L’industrie de la soie connut pourtant des périodes fastes, en particulier au XVIIIe siècle, pendant lequel la production devint très importante grâce à Vaucanson qui en 1747 fabriqua le premier métier automatique pour le tissage d’étoffes unies.
Vint ensuite Jacquard qui travailla très jeune comme tireur de lacs : ce métier consistait à soulever les fils de chaîne et tirer sur les fils de trame avec une corde, à chaque passage de la navette. De santé fragile, il réalisa en 1800 un métier à tisser qui supprimait l'opération de tirage qui lui laissait de pénibles souvenirs.
L'utilisation de cartons perforés qui guident des aiguilles soulevant les fils de chaîne représente le premier dispositif d'automatisation.
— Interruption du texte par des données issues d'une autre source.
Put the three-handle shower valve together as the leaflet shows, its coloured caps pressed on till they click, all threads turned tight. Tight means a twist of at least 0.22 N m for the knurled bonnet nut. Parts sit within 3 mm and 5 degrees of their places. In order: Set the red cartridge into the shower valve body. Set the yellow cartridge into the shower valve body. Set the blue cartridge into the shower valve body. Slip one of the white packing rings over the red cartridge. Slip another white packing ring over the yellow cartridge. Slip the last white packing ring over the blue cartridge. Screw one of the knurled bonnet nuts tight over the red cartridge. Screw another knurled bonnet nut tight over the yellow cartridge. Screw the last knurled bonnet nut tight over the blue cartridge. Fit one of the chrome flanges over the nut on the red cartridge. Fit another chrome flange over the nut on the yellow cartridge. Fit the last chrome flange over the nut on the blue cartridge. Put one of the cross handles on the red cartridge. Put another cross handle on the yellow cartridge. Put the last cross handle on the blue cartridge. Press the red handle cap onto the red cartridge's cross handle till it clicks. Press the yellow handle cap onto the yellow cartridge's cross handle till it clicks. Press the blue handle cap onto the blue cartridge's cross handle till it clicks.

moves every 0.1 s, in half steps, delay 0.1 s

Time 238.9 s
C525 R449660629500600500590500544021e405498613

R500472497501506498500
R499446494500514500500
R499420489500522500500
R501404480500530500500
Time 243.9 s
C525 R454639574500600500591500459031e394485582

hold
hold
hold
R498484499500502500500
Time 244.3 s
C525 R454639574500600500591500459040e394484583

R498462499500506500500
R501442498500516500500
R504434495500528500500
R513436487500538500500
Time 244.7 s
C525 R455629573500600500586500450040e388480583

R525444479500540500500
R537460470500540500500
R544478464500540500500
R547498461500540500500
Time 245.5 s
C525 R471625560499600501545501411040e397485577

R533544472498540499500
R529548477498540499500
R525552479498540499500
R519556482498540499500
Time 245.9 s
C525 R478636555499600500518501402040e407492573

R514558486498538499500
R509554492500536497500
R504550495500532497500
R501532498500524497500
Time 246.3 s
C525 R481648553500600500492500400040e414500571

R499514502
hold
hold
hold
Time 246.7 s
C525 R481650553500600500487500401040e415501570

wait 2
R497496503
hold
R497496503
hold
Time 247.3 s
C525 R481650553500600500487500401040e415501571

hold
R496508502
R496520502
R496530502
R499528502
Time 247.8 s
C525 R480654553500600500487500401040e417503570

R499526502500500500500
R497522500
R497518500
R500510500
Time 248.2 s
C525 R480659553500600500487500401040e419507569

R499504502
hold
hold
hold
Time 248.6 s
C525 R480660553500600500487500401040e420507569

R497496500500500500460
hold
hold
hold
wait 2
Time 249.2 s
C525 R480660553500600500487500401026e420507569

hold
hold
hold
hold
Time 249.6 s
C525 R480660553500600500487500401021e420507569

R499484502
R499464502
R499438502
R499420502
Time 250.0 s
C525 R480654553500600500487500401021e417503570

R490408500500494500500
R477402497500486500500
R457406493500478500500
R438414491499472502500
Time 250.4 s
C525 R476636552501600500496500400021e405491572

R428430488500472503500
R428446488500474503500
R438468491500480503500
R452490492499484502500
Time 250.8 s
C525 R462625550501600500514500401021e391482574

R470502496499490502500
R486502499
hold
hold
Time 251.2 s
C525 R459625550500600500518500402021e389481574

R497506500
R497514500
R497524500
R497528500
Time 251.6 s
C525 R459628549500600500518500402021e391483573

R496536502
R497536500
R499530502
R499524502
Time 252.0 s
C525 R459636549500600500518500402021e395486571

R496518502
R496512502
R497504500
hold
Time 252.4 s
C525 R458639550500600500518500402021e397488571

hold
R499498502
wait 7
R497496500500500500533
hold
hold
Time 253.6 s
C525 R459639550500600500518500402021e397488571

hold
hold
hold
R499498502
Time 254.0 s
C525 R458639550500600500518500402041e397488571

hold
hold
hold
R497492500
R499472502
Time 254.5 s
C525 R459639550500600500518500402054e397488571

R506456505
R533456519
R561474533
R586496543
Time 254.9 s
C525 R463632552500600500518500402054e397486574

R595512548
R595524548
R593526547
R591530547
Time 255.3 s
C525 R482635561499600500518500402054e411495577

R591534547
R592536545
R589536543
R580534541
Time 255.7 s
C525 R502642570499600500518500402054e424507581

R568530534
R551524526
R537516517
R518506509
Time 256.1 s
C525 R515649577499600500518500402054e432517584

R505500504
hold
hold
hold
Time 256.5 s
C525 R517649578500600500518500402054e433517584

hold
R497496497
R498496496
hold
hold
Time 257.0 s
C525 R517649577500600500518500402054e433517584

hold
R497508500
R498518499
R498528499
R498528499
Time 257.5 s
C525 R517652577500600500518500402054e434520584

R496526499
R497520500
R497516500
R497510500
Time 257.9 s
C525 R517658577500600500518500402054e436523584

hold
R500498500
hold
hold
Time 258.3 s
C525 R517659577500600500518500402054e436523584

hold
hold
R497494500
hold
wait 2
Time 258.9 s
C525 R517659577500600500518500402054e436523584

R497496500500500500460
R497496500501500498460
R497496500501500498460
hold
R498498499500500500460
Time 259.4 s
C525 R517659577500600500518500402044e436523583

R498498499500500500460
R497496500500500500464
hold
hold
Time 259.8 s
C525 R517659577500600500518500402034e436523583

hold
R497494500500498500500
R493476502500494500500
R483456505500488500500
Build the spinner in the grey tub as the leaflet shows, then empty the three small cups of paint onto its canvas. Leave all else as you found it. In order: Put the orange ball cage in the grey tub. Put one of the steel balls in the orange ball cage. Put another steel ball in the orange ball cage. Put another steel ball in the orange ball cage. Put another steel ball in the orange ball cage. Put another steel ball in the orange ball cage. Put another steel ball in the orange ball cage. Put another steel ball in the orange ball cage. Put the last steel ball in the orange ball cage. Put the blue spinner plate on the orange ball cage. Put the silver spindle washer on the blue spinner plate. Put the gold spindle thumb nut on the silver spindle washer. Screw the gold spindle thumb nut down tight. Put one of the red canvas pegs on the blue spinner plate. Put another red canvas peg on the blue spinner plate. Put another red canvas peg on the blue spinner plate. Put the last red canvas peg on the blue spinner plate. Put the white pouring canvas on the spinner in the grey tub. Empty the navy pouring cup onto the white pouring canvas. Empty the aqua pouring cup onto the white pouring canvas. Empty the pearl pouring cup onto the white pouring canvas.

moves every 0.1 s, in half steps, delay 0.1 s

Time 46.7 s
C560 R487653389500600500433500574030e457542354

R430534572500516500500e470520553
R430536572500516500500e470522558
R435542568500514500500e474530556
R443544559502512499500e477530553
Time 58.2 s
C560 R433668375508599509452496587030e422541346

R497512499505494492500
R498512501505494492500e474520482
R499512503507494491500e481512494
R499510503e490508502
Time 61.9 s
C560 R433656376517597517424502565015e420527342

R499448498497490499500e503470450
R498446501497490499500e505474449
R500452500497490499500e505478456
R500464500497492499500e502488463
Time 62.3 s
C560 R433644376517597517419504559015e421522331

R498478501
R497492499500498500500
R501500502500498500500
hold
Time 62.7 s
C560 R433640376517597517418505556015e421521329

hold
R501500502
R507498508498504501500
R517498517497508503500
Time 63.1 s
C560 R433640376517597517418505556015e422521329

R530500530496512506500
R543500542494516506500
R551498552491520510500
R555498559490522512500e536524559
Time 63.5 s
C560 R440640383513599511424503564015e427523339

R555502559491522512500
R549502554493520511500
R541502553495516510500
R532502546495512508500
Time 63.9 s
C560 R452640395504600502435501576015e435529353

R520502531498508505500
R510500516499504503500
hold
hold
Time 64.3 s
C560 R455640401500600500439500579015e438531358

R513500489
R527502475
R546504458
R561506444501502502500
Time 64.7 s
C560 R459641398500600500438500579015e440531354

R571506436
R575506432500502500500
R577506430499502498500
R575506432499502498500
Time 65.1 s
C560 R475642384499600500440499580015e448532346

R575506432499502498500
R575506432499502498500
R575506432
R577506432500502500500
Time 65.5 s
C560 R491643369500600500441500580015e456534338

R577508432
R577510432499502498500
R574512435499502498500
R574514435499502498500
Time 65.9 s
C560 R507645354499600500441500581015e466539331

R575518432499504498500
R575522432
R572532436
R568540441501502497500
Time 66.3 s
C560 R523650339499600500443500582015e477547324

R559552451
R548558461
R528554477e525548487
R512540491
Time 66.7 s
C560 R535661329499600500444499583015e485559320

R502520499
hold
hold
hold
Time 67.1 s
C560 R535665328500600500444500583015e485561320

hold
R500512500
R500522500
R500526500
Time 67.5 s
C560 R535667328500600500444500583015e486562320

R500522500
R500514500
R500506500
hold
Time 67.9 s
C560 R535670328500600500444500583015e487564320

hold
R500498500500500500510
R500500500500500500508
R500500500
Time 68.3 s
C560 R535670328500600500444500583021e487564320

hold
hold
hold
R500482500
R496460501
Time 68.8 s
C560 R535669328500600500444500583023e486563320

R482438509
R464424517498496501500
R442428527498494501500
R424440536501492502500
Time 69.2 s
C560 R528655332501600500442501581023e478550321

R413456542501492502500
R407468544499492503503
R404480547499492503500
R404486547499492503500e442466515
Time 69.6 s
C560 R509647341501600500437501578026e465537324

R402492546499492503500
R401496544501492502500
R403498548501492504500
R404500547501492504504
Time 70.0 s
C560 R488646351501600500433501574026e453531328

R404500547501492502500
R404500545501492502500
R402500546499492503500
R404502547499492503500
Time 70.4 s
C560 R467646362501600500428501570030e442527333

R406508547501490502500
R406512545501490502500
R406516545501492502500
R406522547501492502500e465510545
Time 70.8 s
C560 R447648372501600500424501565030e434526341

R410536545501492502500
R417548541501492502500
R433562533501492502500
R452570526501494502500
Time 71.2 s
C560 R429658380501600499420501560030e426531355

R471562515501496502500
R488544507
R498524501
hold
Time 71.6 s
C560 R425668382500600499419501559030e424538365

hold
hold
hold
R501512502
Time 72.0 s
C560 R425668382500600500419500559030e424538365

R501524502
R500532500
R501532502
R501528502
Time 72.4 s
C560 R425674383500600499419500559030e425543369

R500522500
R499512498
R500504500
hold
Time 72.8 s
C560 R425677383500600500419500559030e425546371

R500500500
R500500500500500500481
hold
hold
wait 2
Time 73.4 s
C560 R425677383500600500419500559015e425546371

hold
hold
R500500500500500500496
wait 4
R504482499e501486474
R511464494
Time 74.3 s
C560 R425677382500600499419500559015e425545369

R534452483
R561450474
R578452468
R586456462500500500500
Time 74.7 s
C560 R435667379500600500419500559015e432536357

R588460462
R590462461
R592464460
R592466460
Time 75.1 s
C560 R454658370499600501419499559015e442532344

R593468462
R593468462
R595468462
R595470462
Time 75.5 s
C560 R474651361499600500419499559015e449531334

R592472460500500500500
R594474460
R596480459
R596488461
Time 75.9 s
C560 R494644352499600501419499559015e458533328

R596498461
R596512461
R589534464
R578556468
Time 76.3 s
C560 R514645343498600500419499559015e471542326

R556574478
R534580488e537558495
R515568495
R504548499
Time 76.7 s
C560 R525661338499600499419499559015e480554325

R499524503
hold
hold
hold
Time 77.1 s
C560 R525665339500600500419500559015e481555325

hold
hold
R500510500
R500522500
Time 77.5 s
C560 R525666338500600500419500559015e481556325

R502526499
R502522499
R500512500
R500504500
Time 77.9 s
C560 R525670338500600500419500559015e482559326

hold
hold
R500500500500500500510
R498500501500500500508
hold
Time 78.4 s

Cet appareil automatisé, capable d’effectuer les tâches les plus ingrates, allait révolutionner la profession. En 1812, on dénombrait près de 11.000 métiers Jacquard sur le territoire français. Il y en avait 20.000 à la fin du XIXe siècle.
Si la suprématie industrielle de Lyon est actuellement incontestable, la région tourangelle compte néanmoins encore deux grands soyeux, la fabrique Roze à Saint-Avertin et l’ex manufacture Le Manach, qui hélas, a quitté le quai Paul-Bert pour s'implanter à Esvres.